About a decade ago, I saw one of the major systems you talk about up close. While they spent that amount of money for mission-critical systems, they didn't do nearly as good of a job on the average software in the system. I'm not convinced that any business is ready to go back to the battle hardened days.

4 comments

I wonder though whether the up-front costs incurred by your team would eventually be outweighed by the long-term costs of the quick team.
I am not convinced that it would. The quick team will get to learn three times as much and adapt to the actual customer need. The cost of change in a system built with stability as a quality attribute will be higher. (As you can see from a system like the old mainframes!)
The advantage that the original cobol people had is that they had functional manual processes to model.

Today, the payroll supervisor has no idea how many processes work.

Mainframes are expensive because they're niche and basically a duopoly.
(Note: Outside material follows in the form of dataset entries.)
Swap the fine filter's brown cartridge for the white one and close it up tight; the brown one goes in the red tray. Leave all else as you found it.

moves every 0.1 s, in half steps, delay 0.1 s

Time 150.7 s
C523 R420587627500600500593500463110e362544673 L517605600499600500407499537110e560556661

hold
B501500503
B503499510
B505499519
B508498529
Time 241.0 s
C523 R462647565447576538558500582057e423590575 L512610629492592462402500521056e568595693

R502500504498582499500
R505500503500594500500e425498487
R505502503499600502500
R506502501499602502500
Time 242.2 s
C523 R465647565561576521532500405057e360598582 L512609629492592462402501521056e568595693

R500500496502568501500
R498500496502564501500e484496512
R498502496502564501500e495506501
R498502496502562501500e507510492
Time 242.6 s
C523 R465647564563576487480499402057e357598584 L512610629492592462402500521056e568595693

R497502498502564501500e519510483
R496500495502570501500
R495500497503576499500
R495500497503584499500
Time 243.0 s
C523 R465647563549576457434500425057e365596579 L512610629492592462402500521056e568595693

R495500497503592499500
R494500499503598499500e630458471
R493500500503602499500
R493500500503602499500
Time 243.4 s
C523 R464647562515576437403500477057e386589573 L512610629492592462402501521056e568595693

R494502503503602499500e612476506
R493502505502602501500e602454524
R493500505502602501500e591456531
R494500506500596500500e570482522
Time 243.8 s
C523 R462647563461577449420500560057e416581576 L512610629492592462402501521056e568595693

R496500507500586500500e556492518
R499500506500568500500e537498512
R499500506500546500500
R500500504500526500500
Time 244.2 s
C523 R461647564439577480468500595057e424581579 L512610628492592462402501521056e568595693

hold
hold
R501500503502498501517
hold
The companies supplying them know their days are numbered and charge high prices before the market goes dry.

In my experience, the quick teams only learn the surface content. A lack of depth tends to result in more errors down the road and poor architecture. But I guess it doesn't matter since half your team will jump to the next project company in 2-3 years anyways and take that knowledge with them.

> using today's (quality: average B2B startup) programmers and today's methodologies that will write software for 40 years.
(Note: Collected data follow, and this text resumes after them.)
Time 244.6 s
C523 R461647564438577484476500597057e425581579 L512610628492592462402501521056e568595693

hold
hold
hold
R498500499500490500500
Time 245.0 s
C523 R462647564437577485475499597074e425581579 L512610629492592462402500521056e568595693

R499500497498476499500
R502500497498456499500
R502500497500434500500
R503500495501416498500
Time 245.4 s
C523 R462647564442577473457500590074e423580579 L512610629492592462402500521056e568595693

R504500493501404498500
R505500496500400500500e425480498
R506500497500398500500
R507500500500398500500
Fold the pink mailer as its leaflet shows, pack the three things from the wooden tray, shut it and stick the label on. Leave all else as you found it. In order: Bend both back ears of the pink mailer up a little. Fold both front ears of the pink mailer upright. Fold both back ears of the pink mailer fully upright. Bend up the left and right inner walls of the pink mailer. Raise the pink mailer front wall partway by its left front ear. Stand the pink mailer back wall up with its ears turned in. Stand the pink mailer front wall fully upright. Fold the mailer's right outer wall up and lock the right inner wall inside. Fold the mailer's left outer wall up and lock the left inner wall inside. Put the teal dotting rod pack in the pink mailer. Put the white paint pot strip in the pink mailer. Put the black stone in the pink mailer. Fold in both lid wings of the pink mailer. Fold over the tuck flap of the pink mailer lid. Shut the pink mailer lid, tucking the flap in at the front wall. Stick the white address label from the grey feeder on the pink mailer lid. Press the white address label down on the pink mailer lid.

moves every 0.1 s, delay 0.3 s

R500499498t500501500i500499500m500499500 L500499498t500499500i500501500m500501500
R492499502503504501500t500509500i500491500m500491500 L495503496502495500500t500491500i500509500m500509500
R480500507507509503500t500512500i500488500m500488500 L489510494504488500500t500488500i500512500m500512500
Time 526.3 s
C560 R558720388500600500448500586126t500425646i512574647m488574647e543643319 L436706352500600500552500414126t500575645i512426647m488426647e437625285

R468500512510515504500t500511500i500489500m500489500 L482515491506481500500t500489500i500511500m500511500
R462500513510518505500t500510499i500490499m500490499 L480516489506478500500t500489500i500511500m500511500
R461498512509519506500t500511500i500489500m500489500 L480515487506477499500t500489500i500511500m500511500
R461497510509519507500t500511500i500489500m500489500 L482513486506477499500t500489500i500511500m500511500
I'm not sure I would trust these people over those of the past, regardless of what they say they will accomplish, Chesterton's Fence, and the Lindy Effect, and all.

I imagine that is exactly what:

>spend more money on business analysis up front.

Entails. But sure, if the government doesn't want to pay for that quality, they can spend just as much or more resurrecting Cobol devs in cryo-stasis in 2099

I don't think they have to keep COBOL devs in cryostasis. Some sufficiently motivated individual could likely learn it today. There are even programmers alive right now that would see a large legacy system and not immediately suggest a rewrite on their first day. It's rare but it can happen!
ha! you wouldn’t even be permitted to bid the project!
The trick is to use JS. (Not anything that compiles to it)

It will be guaranteed to run in 100 years time.

Any other language can die or have incompatibility issues. Over that timespan.

I can't tell if I'm being Poe's Law'd. JS engines are a moving target and have been ever since it was called LiveScript.
Just use LISP!
You could use Java or Python and have the same guarantee.

I am not convinced Node will be here in 100 years.

Node might not, but Javascript (even on the server) will mostly be.*

* assuming that the 100 years hyperbole is accepted

Programming languages haven't even been around for 100 years.

There's no guarantee we'll even be running programs written in C in 2123, let alone ones written in JavaScript. 100 years from now is a long time.

> It will be guaranteed to run in 100 years time.

This is never guaranteed. How do you know that nothing will change in JS land in 10 years, much less 100? You don't, that's how.

Brainfuck is the only language we need. It's feature complete and practically guaranteed to go unchanged in the next millenium.